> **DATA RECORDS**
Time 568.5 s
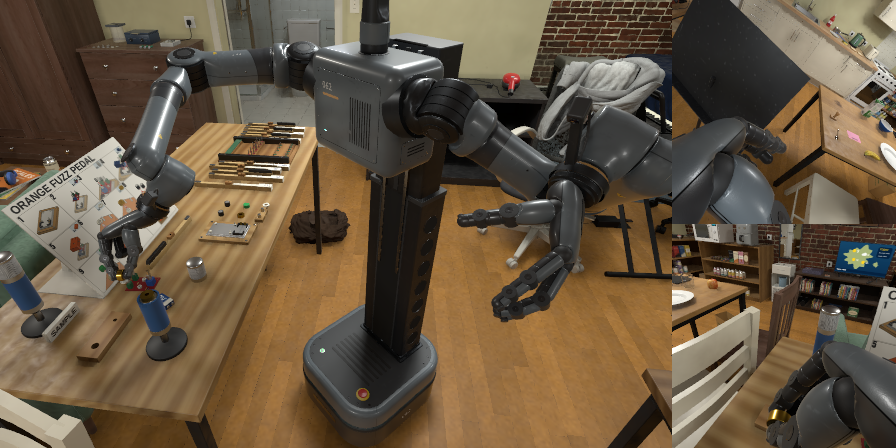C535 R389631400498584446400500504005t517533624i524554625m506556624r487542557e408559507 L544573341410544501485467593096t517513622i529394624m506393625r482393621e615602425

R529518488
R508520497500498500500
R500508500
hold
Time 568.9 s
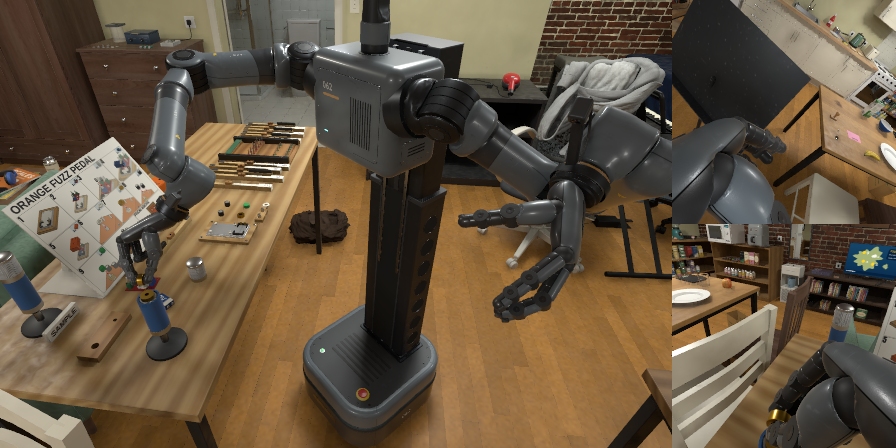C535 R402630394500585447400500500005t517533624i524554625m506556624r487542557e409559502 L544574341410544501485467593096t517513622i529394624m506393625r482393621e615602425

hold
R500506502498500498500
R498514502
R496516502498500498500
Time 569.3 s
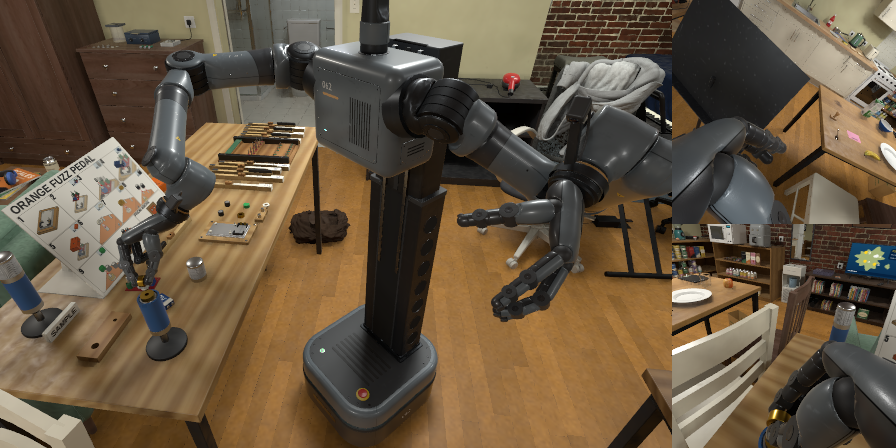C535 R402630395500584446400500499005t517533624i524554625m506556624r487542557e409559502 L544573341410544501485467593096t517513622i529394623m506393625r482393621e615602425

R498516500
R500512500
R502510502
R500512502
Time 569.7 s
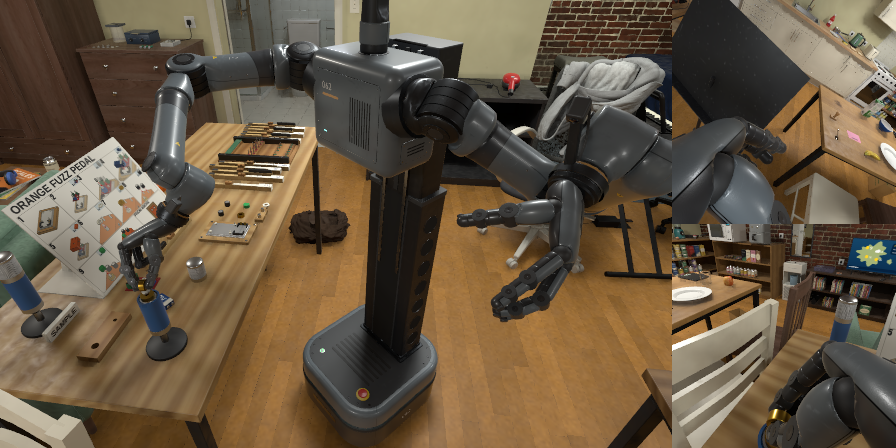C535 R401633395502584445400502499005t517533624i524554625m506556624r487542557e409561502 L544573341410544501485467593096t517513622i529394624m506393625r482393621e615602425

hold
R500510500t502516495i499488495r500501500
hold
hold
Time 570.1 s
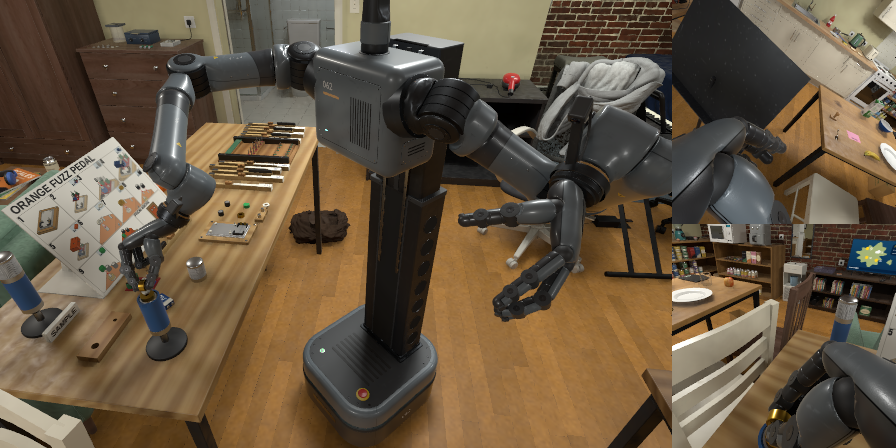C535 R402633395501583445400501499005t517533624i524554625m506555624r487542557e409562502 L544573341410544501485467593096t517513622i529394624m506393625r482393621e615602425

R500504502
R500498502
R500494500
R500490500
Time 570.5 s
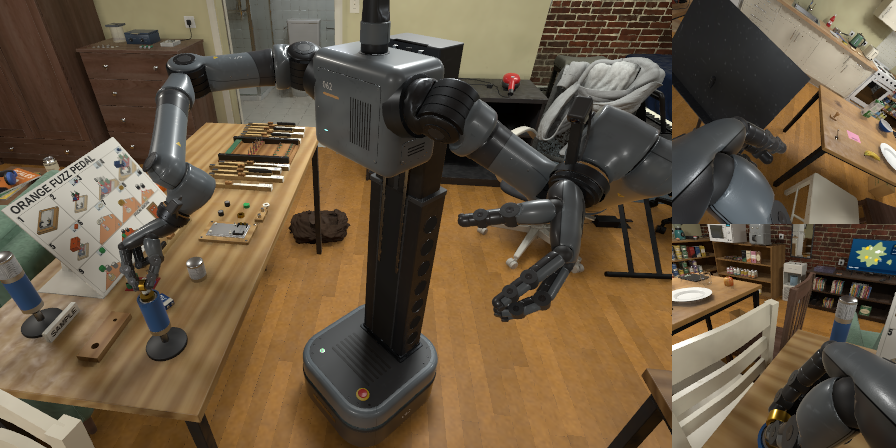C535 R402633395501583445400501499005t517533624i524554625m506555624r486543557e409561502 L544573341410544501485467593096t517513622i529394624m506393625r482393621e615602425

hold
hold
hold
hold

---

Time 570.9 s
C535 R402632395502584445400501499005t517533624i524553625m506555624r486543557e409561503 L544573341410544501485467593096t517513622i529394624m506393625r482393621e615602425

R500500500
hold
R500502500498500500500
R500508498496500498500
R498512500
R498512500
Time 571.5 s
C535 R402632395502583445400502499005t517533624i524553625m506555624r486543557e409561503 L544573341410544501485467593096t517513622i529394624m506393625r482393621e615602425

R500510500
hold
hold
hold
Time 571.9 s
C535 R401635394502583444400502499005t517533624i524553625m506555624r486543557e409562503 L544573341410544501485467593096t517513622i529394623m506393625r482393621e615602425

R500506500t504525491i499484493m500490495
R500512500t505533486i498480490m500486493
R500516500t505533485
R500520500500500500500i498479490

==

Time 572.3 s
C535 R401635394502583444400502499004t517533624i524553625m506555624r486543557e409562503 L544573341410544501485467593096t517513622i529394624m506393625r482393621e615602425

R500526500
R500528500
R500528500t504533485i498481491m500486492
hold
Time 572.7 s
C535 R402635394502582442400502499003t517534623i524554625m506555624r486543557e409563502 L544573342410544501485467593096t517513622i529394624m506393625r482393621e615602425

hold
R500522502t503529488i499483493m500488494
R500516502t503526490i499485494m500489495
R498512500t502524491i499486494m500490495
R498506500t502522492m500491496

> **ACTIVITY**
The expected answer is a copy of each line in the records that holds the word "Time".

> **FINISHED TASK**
Time 568.5 s
Time 568.9 s
Time 569.3 s
Time 569.7 s
Time 570.1 s
Time 570.5 s
Time 570.9 s
Time 571.5 s
Time 571.9 s
Time 572.3 s
Time 572.7 s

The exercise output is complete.